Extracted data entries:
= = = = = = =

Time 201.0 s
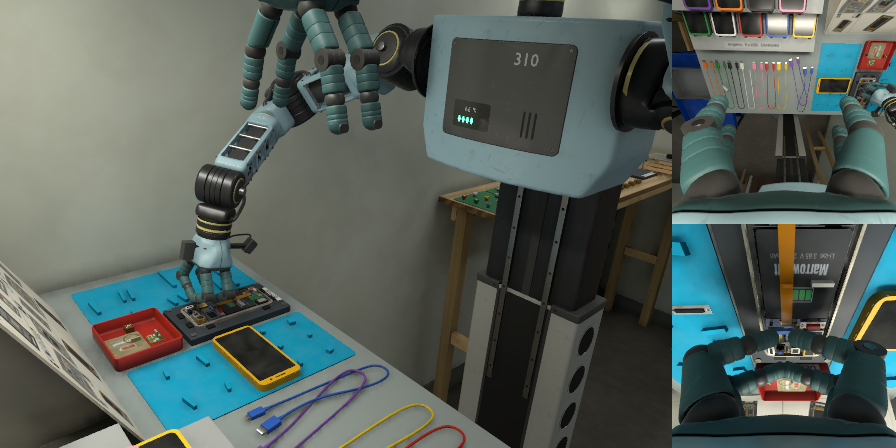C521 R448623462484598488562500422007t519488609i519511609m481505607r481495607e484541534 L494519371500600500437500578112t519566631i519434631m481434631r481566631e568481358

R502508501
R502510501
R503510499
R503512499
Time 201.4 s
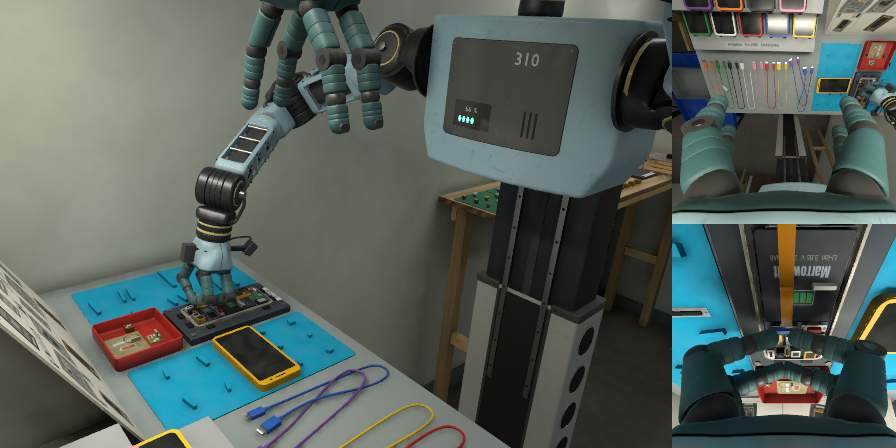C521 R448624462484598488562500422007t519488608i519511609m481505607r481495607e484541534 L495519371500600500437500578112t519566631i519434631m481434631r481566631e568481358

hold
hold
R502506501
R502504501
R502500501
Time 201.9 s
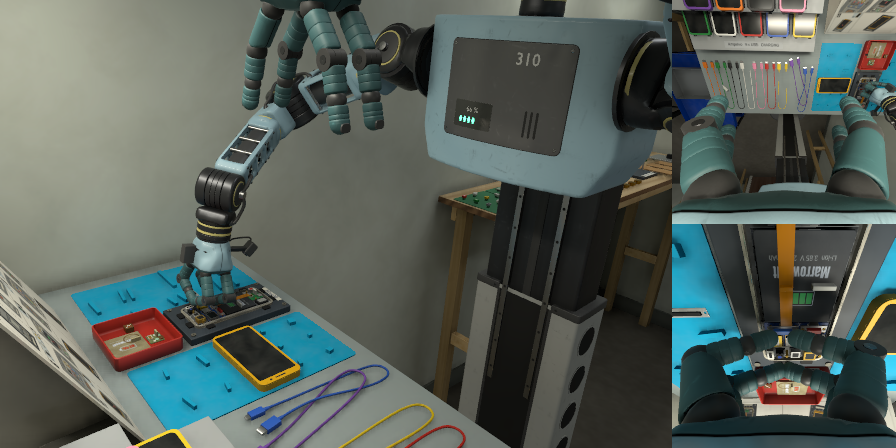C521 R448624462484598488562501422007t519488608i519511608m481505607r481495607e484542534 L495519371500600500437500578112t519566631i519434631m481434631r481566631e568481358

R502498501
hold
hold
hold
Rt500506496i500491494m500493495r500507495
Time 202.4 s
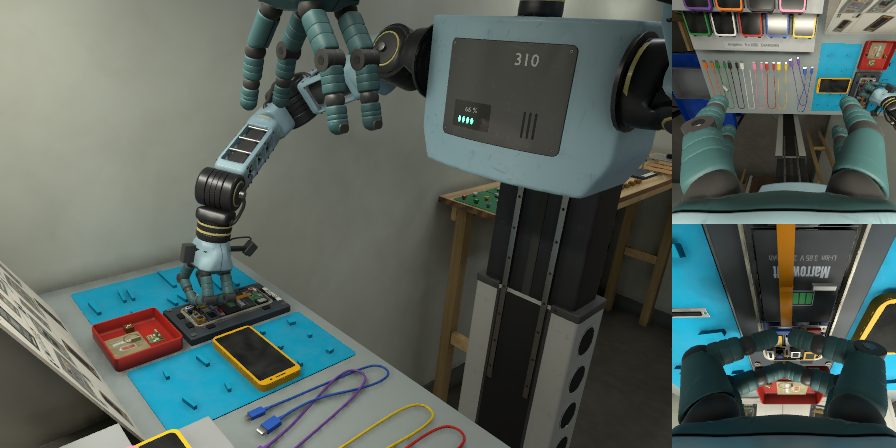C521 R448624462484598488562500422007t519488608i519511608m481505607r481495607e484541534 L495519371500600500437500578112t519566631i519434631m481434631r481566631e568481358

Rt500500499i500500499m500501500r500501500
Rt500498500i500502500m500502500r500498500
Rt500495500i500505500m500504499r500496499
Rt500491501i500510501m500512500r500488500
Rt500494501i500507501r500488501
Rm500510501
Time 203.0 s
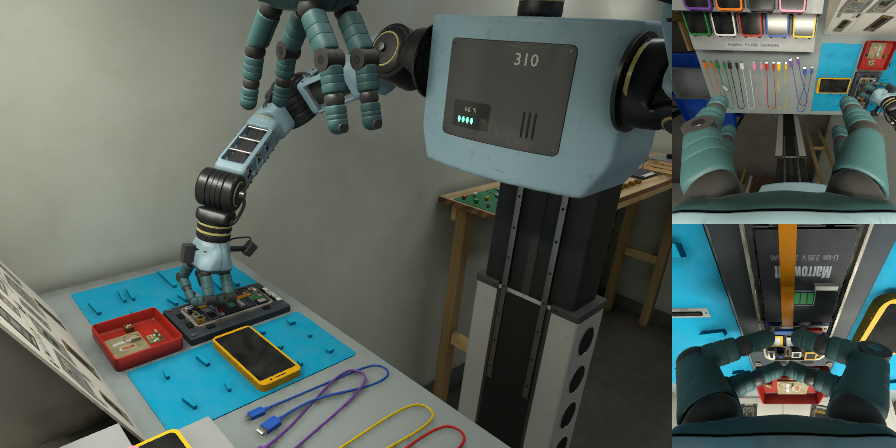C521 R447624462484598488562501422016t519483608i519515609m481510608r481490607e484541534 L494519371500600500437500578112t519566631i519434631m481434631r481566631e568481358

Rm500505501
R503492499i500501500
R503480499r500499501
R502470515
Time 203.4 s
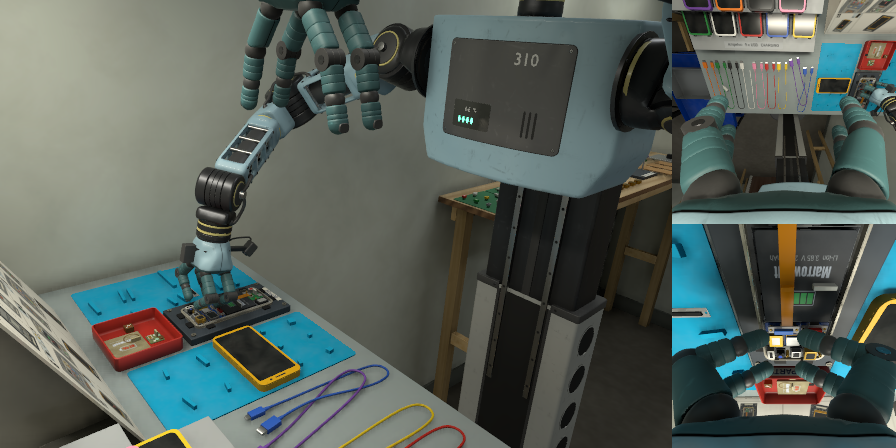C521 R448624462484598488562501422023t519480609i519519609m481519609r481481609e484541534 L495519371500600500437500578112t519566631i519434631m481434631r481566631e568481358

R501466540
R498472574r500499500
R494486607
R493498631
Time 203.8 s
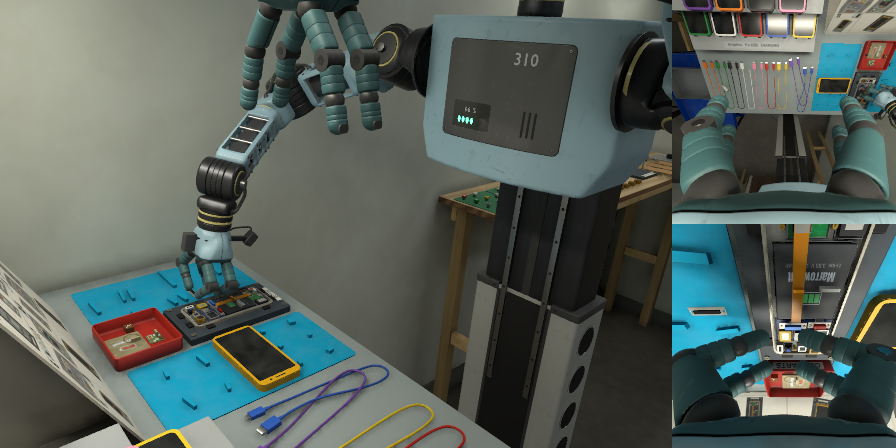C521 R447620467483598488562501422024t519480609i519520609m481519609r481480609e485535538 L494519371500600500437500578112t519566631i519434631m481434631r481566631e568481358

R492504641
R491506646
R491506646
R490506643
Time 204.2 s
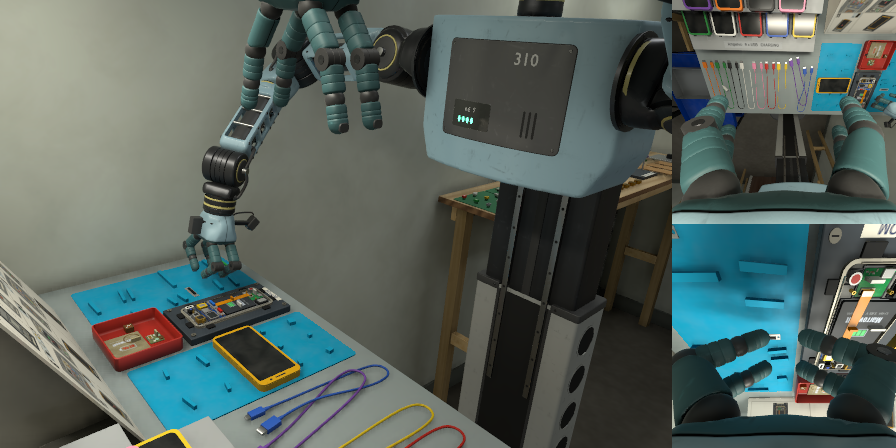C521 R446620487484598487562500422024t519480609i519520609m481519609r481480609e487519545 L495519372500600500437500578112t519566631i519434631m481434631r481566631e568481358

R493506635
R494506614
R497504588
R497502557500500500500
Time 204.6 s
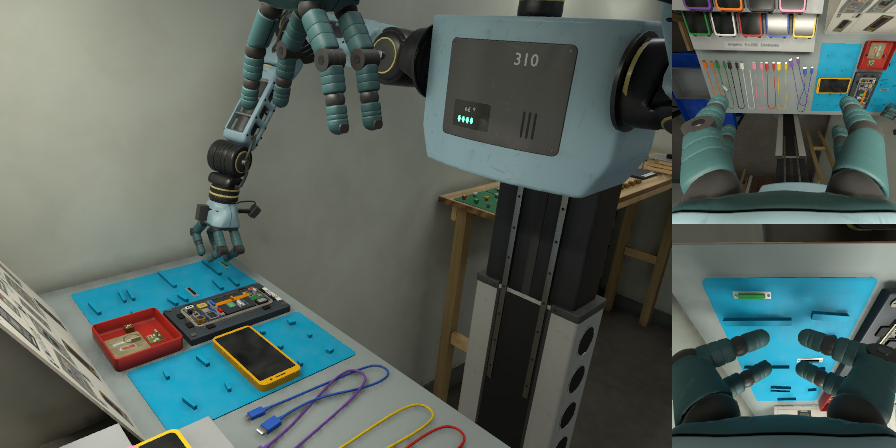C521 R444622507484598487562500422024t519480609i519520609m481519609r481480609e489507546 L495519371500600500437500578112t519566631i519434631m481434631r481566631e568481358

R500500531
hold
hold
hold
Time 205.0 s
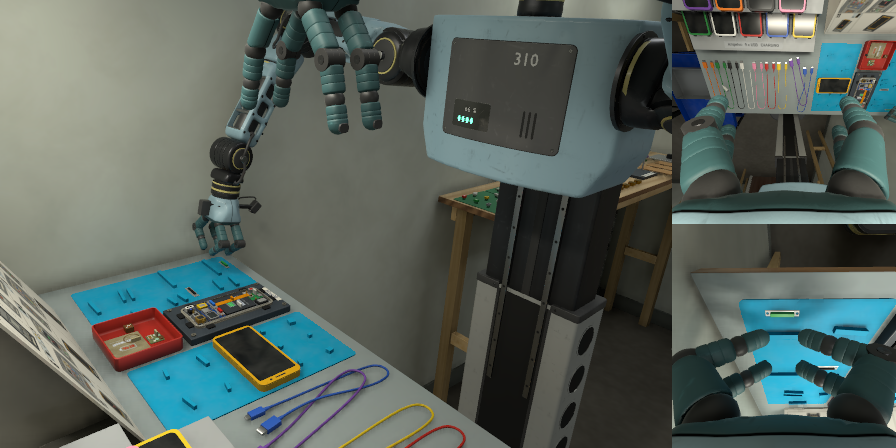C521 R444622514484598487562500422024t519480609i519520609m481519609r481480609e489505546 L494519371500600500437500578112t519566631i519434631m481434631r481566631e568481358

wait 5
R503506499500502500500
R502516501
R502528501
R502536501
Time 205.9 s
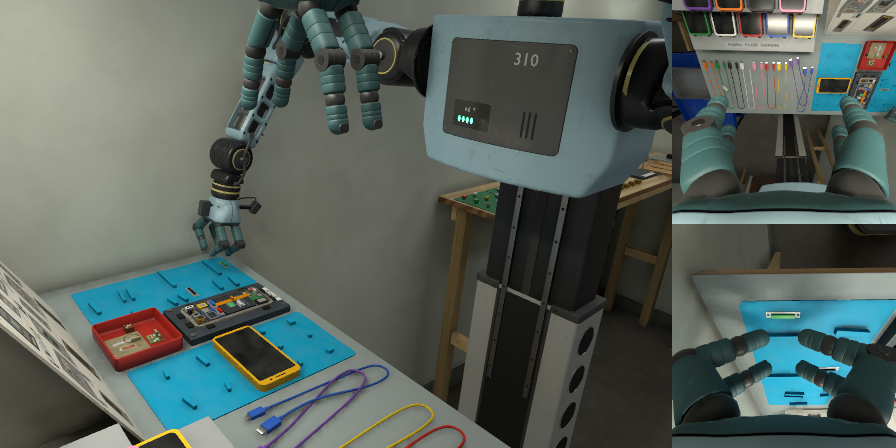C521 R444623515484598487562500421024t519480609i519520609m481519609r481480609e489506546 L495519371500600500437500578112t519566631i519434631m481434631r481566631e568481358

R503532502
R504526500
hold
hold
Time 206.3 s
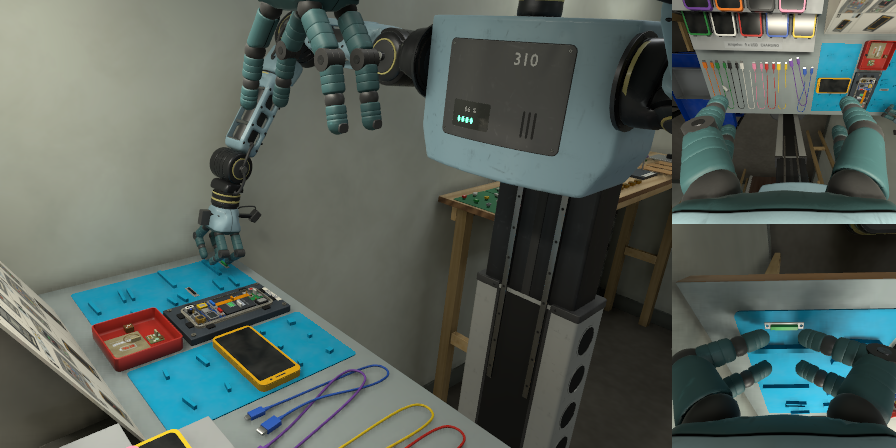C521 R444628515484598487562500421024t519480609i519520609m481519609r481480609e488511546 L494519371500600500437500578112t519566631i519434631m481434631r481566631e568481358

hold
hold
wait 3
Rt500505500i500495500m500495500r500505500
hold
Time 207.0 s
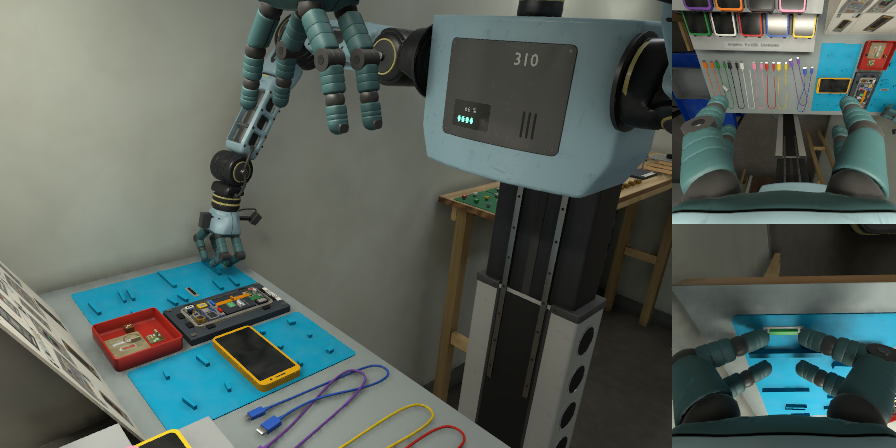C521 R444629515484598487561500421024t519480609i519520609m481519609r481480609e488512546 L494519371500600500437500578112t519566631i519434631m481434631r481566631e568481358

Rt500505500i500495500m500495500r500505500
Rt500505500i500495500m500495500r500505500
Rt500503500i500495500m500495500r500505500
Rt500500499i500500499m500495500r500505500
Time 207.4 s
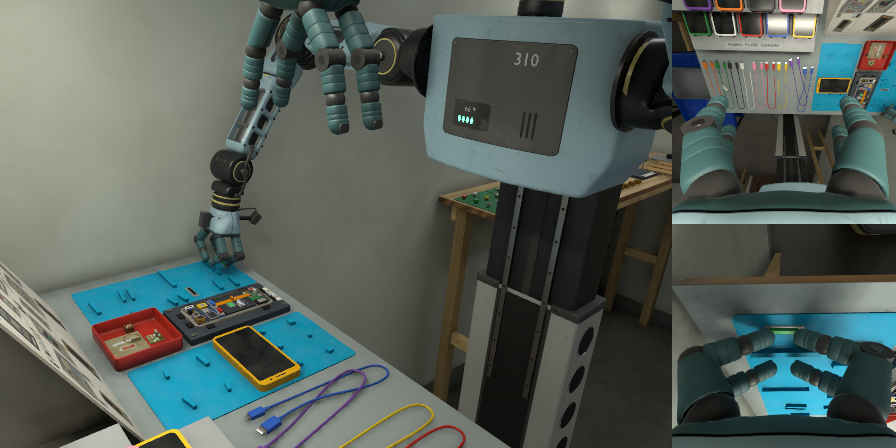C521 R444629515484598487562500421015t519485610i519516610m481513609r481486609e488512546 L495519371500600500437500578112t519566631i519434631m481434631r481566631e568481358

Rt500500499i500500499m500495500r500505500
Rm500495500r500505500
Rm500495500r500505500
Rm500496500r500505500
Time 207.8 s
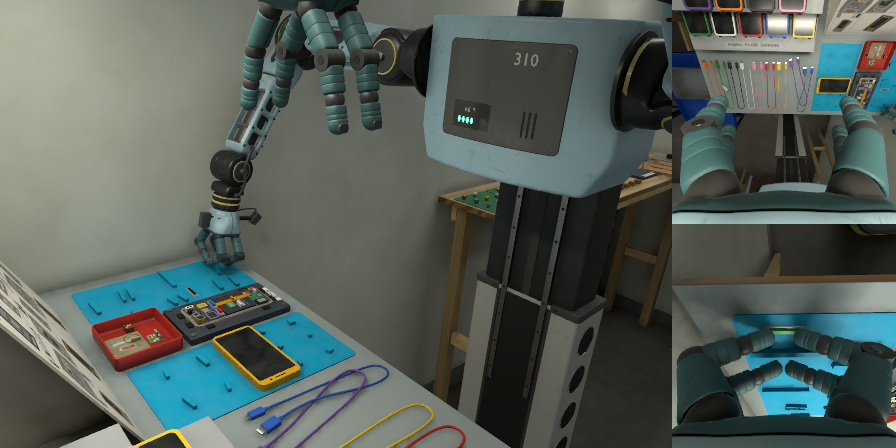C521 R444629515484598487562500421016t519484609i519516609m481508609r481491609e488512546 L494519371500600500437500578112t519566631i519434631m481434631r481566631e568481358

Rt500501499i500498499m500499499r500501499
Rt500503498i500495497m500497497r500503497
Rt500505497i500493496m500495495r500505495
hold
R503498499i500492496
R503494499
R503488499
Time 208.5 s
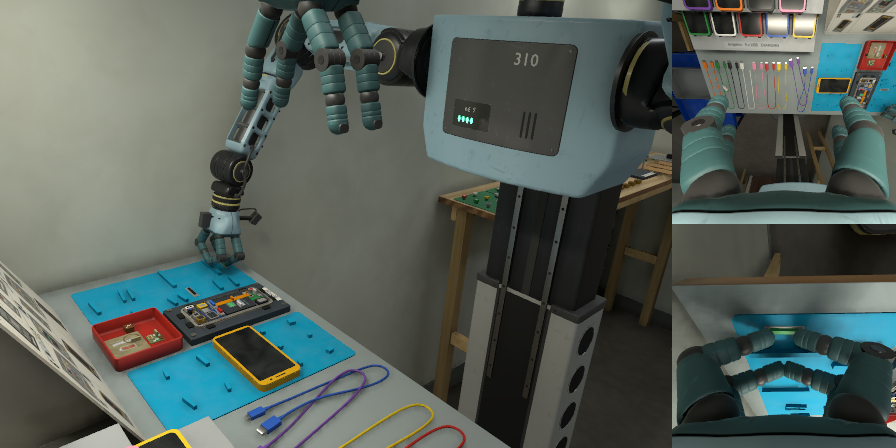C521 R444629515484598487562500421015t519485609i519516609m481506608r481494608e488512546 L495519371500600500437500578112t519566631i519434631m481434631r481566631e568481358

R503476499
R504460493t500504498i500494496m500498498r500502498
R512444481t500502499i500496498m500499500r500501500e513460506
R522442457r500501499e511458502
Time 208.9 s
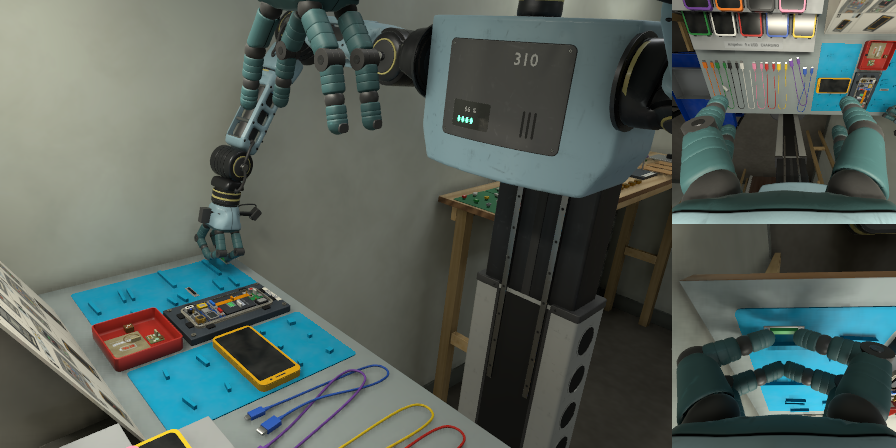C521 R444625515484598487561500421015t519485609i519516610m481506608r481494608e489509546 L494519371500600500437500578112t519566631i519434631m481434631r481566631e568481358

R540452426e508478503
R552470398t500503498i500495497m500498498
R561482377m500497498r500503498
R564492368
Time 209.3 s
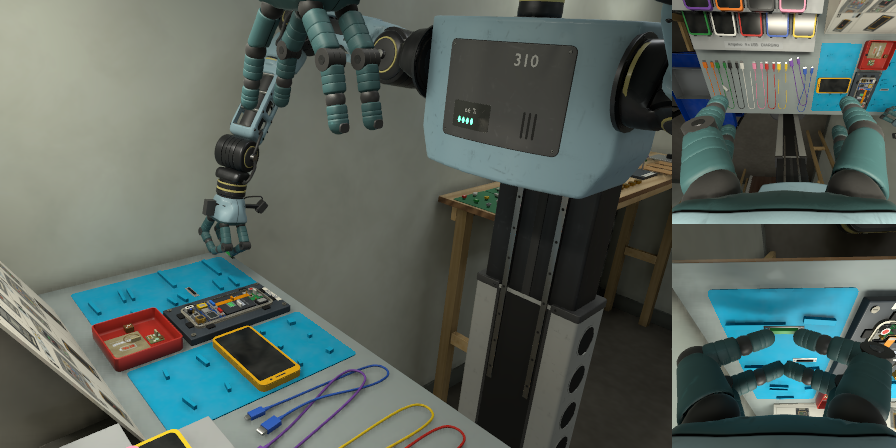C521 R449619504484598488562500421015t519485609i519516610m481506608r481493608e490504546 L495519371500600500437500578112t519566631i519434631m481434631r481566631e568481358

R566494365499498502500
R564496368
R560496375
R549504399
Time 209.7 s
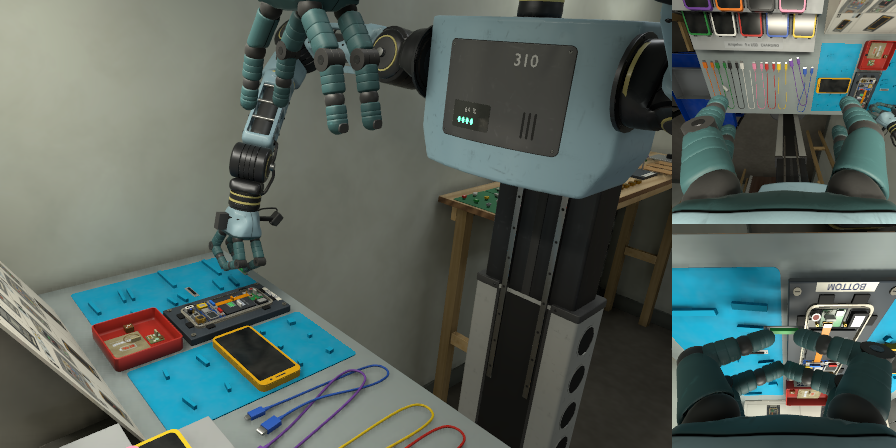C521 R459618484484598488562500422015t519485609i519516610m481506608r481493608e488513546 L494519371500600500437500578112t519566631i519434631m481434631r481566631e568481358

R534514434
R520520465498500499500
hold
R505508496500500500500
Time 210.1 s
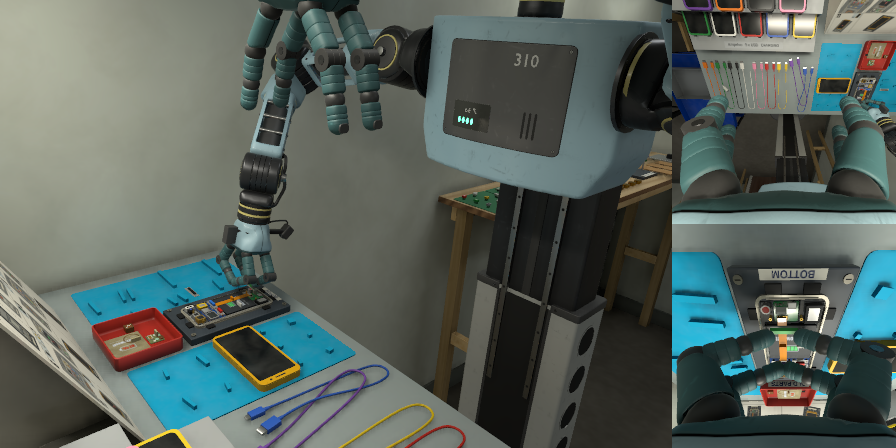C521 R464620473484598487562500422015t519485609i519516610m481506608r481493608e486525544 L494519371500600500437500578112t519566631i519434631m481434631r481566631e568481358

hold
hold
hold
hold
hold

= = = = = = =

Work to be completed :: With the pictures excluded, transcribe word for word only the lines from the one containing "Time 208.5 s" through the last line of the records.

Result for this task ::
Time 208.5 s
C521 R444629515484598487562500421015t519485609i519516609m481506608r481494608e488512546 L495519371500600500437500578112t519566631i519434631m481434631r481566631e568481358

R503476499
R504460493t500504498i500494496m500498498r500502498
R512444481t500502499i500496498m500499500r500501500e513460506
R522442457r500501499e511458502
Time 208.9 s
C521 R444625515484598487561500421015t519485609i519516610m481506608r481494608e489509546 L494519371500600500437500578112t519566631i519434631m481434631r481566631e568481358

R540452426e508478503
R552470398t500503498i500495497m500498498
R561482377m500497498r500503498
R564492368
Time 209.3 s
C521 R449619504484598488562500421015t519485609i519516610m481506608r481493608e490504546 L495519371500600500437500578112t519566631i519434631m481434631r481566631e568481358

R566494365499498502500
R564496368
R560496375
R549504399
Time 209.7 s
C521 R459618484484598488562500422015t519485609i519516610m481506608r481493608e488513546 L494519371500600500437500578112t519566631i519434631m481434631r481566631e568481358

R534514434
R520520465498500499500
hold
R505508496500500500500
Time 210.1 s
C521 R464620473484598487562500422015t519485609i519516610m481506608r481493608e486525544 L494519371500600500437500578112t519566631i519434631m481434631r481566631e568481358

hold
hold
hold
hold
hold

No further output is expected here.